Black Women for Wellness also wants to empower consumers and stylists to seek out healthier products, even if they have to pay more and travel longer distances to get them. Duncan believes these pain points are worth it and even encourages stylists to inform their clients about the adverse effects of the products they use.
Duncan also warns against falling for “green labeling,” where manufacturers slap “organic” labels onto their products without listing the actual ingredients. “Because they’re not regulated by the government, they’re not required to list ingredients, so they can get away with this,” she says.
Making your own, all-natural hair care products by searching the Internet for homemade recipes is another approach Duncan recommends. If you’re in the L.A. area, she invites you to come to Black Women for Wellness’s headquarters to learn about its D.I.Y. beauty-product seminars. Plus, the organization intends to make your shopping trips easier by soon featuring a downloadable “purse card” on its website listing all of the major harmful ingredients to avoid. (Until then, you can email firstname.lastname@example.org to have a purse card sent to you.)

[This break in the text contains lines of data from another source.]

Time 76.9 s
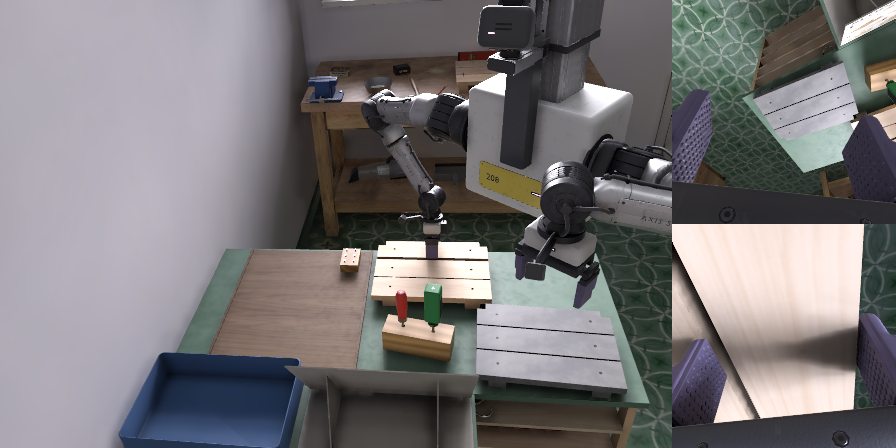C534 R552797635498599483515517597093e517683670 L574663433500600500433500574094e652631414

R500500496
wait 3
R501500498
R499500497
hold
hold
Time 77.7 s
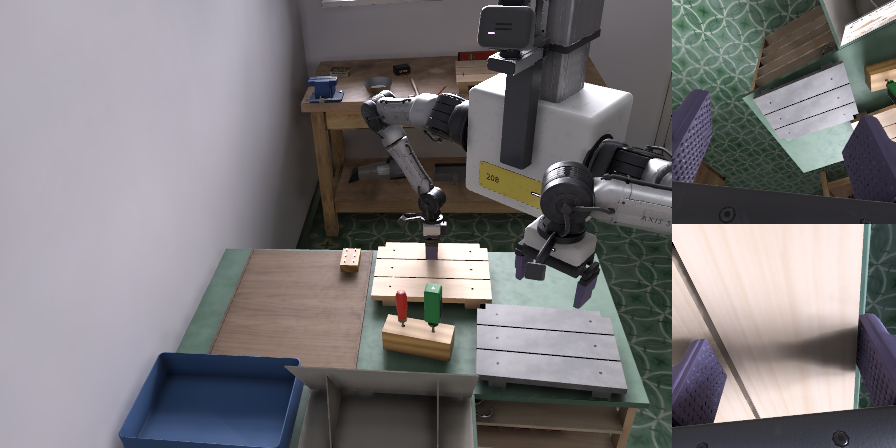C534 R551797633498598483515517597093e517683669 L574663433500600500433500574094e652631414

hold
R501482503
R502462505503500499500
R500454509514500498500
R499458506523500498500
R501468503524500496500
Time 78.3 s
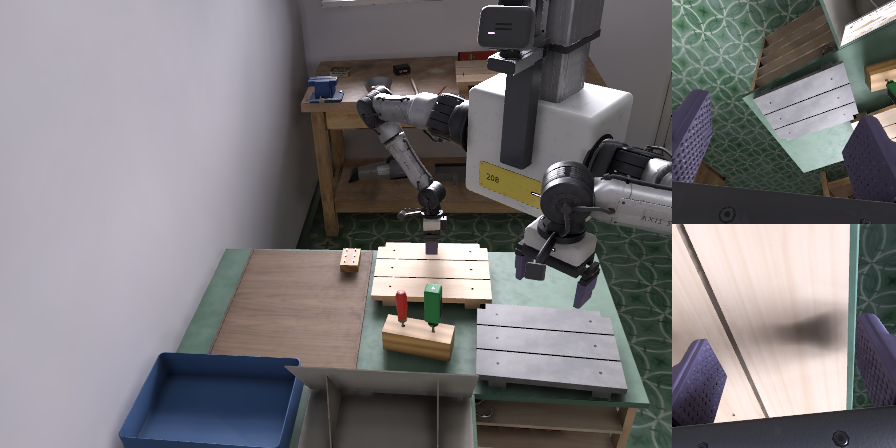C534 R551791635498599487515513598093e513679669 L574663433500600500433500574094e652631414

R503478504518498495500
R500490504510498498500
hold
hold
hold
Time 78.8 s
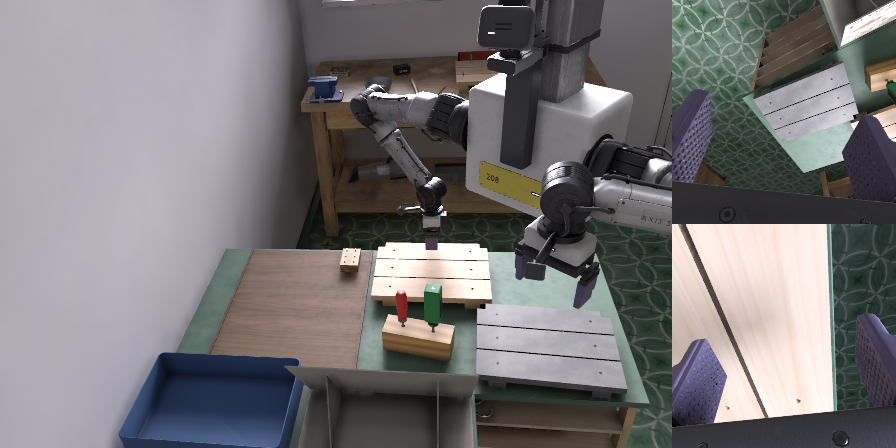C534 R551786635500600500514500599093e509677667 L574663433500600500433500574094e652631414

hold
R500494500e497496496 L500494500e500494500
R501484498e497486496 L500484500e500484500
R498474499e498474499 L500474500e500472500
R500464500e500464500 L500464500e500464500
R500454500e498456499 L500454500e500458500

Other solutions? Thought leaders interviewed for the report suggested educational seminars, engaging directly with beauty shops, and encouraging women who have suffered major consequences from exposure to toxins to share their personal stories.
Finally, a greater acceptance of black women’s natural hair is the key to ending all of these problems. “All hair is good; there is no bad hair,” said one hair care professional interviewed for the study. “Good hair is growing hair. Good hair is when it [doesn’t] hurt.”